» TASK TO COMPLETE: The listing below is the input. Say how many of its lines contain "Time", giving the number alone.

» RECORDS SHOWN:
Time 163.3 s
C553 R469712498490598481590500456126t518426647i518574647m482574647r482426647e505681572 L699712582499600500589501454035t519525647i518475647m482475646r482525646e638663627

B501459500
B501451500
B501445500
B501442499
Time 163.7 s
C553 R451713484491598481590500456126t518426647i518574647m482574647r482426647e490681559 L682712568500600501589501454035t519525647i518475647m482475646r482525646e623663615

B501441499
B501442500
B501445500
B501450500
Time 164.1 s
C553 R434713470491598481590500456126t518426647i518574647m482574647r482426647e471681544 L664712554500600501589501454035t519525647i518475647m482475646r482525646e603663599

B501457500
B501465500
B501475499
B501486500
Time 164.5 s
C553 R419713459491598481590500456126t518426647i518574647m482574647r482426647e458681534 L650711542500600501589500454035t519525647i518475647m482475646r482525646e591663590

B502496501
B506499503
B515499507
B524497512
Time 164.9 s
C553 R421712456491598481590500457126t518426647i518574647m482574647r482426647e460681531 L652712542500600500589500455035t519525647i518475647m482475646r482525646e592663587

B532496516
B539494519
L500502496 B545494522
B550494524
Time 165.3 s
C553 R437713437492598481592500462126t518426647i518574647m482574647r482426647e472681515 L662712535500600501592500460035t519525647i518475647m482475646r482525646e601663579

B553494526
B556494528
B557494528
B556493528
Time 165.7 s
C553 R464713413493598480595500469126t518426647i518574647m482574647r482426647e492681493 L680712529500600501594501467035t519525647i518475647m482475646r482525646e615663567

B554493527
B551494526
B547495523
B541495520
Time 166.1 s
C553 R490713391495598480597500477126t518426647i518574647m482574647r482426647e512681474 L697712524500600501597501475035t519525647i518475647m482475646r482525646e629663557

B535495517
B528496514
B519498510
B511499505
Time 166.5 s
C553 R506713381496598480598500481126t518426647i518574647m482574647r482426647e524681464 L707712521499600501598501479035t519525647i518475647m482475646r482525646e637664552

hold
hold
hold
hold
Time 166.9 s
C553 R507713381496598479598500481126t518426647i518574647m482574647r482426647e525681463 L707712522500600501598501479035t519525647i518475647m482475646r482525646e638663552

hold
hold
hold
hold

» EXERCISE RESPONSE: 10